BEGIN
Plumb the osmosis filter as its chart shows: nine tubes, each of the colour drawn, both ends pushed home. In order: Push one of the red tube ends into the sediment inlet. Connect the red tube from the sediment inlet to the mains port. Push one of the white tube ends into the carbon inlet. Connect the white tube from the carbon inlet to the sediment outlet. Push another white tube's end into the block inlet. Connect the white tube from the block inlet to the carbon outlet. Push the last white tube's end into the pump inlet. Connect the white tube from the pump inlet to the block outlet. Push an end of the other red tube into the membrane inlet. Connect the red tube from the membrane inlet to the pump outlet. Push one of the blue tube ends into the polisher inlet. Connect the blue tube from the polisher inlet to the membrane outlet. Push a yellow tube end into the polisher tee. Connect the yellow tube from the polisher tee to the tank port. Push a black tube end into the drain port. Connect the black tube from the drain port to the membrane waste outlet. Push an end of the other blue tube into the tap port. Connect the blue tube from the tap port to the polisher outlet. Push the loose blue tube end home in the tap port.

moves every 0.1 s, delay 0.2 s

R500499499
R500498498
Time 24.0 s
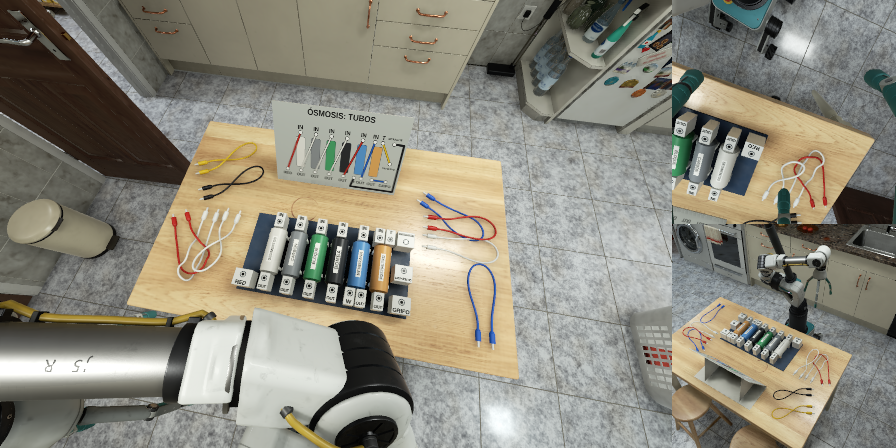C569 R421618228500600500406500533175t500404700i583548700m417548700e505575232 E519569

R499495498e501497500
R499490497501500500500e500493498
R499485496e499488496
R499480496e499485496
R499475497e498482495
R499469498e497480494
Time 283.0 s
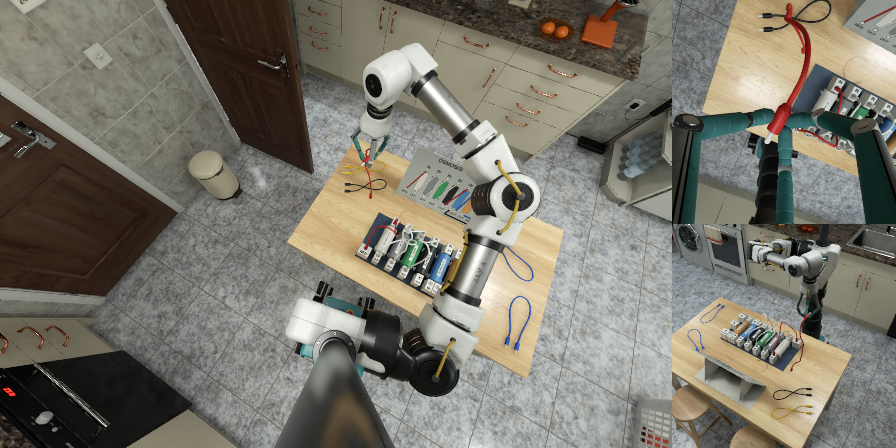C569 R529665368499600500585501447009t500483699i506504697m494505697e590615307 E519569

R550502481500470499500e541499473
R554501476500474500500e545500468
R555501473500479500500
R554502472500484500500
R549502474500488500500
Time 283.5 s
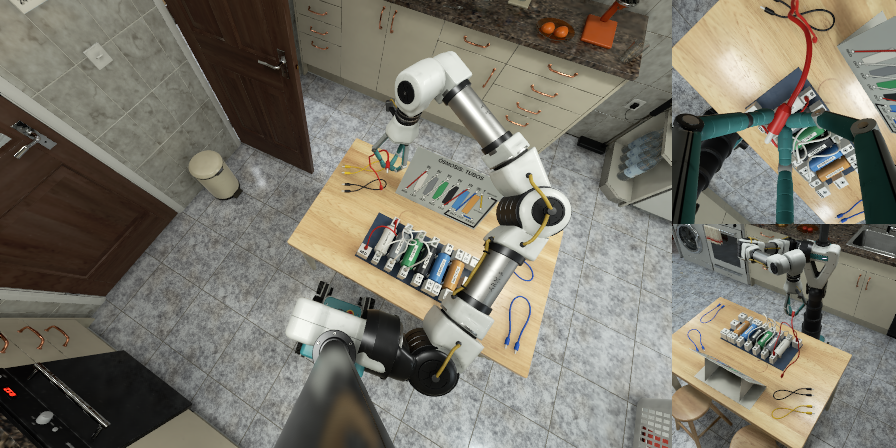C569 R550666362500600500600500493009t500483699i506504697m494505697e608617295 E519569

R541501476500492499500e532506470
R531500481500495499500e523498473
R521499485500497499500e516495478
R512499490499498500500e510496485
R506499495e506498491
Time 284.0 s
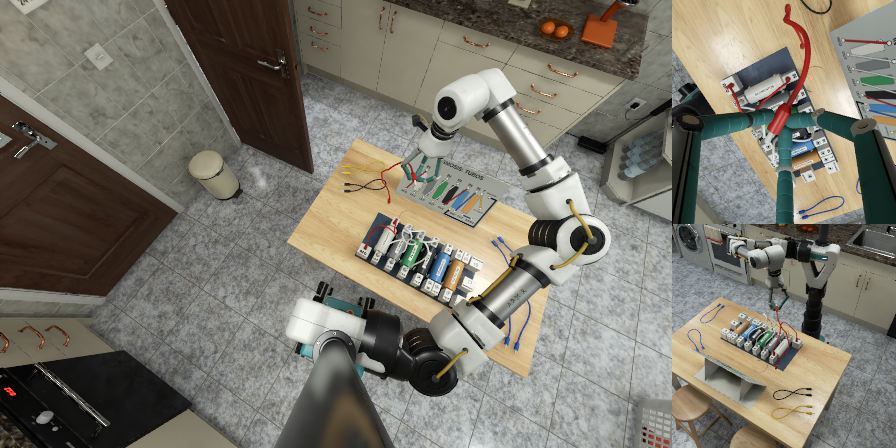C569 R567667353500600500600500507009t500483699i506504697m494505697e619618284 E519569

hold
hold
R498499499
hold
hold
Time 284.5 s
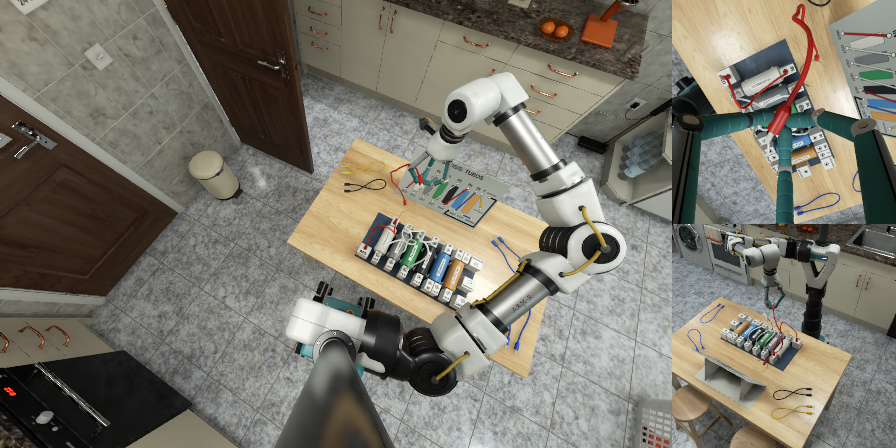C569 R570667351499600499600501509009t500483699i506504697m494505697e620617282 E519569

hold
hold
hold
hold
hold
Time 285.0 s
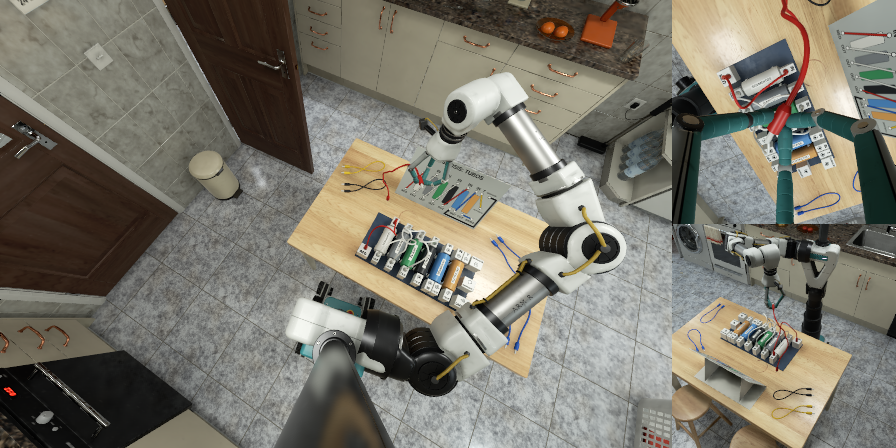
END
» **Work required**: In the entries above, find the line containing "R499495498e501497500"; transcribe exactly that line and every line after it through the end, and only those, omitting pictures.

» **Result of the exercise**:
R499495498e501497500
R499490497501500500500e500493498
R499485496e499488496
R499480496e499485496
R499475497e498482495
R499469498e497480494
Time 283.0 s
C569 R529665368499600500585501447009t500483699i506504697m494505697e590615307 E519569

R550502481500470499500e541499473
R554501476500474500500e545500468
R555501473500479500500
R554502472500484500500
R549502474500488500500
Time 283.5 s
C569 R550666362500600500600500493009t500483699i506504697m494505697e608617295 E519569

R541501476500492499500e532506470
R531500481500495499500e523498473
R521499485500497499500e516495478
R512499490499498500500e510496485
R506499495e506498491
Time 284.0 s
C569 R567667353500600500600500507009t500483699i506504697m494505697e619618284 E519569

hold
hold
R498499499
hold
hold
Time 284.5 s
C569 R570667351499600499600501509009t500483699i506504697m494505697e620617282 E519569

hold
hold
hold
hold
hold
Time 285.0 s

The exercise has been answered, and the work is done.